Due errori da non ripetere dei mille giorni di Renzi (e dei suoi) a Palazzo Chigi?

«Invertire l’ordine delle priorità per realizzare le riforme: non prima il cosa e poi il perché, semmai il contrario. È l’unico modo per sperare che quelle riforme attecchiscano. Il secondo errore che non farei è quello di accontentarsi di scrivere una buona legge. Il difficile viene dopo, quando deve diventare prassi nella macchina pubblica e nella testa delle persone».

In mille giorni avete fatto molte cose, alcune giuste, altre sbagliate, ma con energia. Eppure al dunque il Paese vi ha puniti. Si è chiesto il perché?

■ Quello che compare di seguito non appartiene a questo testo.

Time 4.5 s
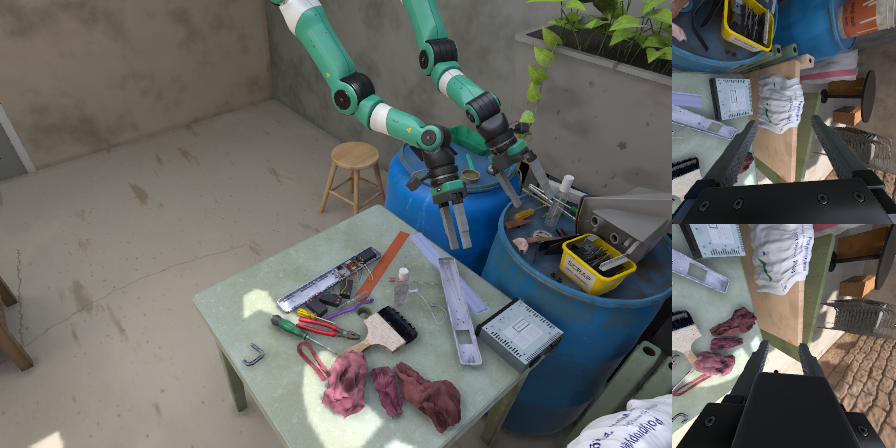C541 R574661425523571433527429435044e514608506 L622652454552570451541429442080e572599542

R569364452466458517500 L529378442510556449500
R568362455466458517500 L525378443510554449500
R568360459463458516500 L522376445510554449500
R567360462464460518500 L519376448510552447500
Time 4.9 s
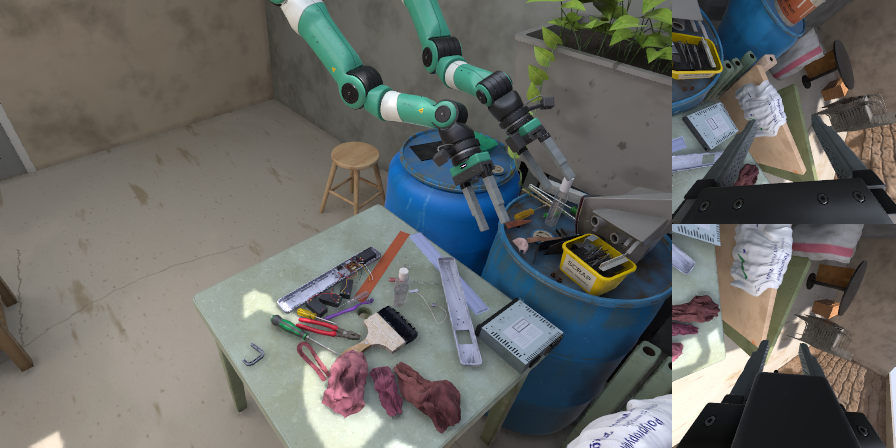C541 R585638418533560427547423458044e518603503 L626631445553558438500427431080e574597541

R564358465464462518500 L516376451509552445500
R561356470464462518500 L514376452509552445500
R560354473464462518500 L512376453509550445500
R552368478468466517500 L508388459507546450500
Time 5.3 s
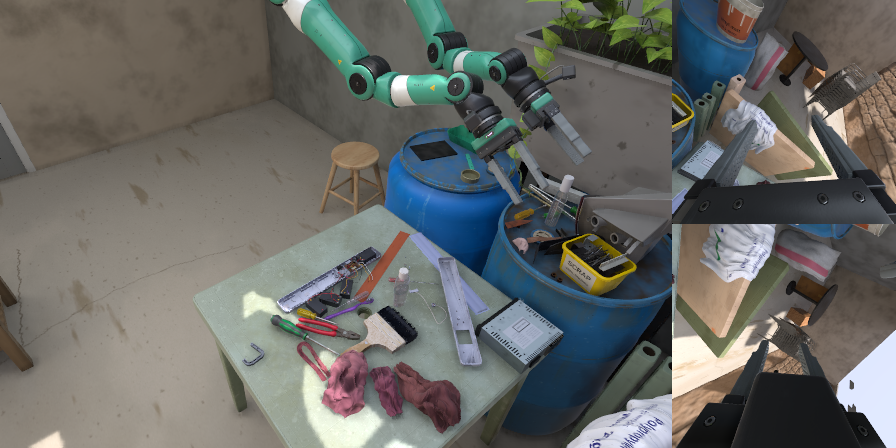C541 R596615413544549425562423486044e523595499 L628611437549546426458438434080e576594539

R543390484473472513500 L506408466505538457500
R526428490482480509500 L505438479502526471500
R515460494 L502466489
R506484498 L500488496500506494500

«Abbiamo avuto una sorta di bulimia riformista. Abbiamo voluto affrontare tutte in una volta molte questioni che chiedevano risposte da molto tempo. Purtroppo il consenso oggi è una risorsa scarsa e va maneggiato con cura».

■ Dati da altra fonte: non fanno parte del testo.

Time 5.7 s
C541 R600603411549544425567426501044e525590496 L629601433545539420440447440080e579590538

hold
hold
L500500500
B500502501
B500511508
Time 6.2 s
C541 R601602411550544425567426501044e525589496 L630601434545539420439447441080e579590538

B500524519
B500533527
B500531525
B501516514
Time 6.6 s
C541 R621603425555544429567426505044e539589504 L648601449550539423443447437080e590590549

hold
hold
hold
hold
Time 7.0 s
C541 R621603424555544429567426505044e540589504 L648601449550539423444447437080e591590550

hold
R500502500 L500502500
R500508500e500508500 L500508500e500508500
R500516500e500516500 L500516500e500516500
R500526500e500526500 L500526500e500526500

In queste ore il governo Gentiloni sta scrivendo il Documento di economia e finanza per il 2018. Il primo problema è una clausola di salvaguardia da 20 miliardi di euro. Hanno ancora senso i vincoli di Maastricht?

«Le regole sono stupide per definizione, perché tolgono discrezionalità politica, ma non stanno lì per stupidità. Esistono perché in Europa manca la fiducia, ci vogliono più politica e condivisione delle scelte. Se si raggiunge questo obiettivo, le regole diventano secondarie, e le si sottrae alla rigidità di una tecnostruttura».

Nannicini, andiamo sul concreto. Siete contrari all’aumento dell’Iva nella prossima finanziaria?

«Non è questo il momento. Occorre andare avanti con la riduzione delle tasse nei margini concessi dal percorso di consolidamento fiscale e dal recupero di base imponibile, a partire dall’Iva. Per dirla più chiaramente, deve pagare più tasse soprattutto chi oggi le evade».

Al Lingotto proporrete di abbassare l’Irpef ai più giovani. È così?

«È solo uno dei tanti temi di cui discuteremo. Io e Filippo Taddei abbiamo rielaborato una vecchia idea che propone una doppia progressività: oggi le tasse aumentano in base al reddito, ma potrebbero aumentare anche in base all’età anagrafica. Ciò non significa che i più anziani debbano pagare più di quanto non paghino oggi».

Non sembra una proposta popolare, ne è consapevole?

«Non sono d’accordo. In Italia non c’è solo un problema di equità generazionale, ma come in passato ha fatto notare Mario Draghi il nostro è l’unico Paese fra quelli industrializzati in cui i salari crescono esponenzialmente fino all’età della pensione. In tutto il resto del mondo ad un certo punto della vita lavorativa iniziano a decrescere».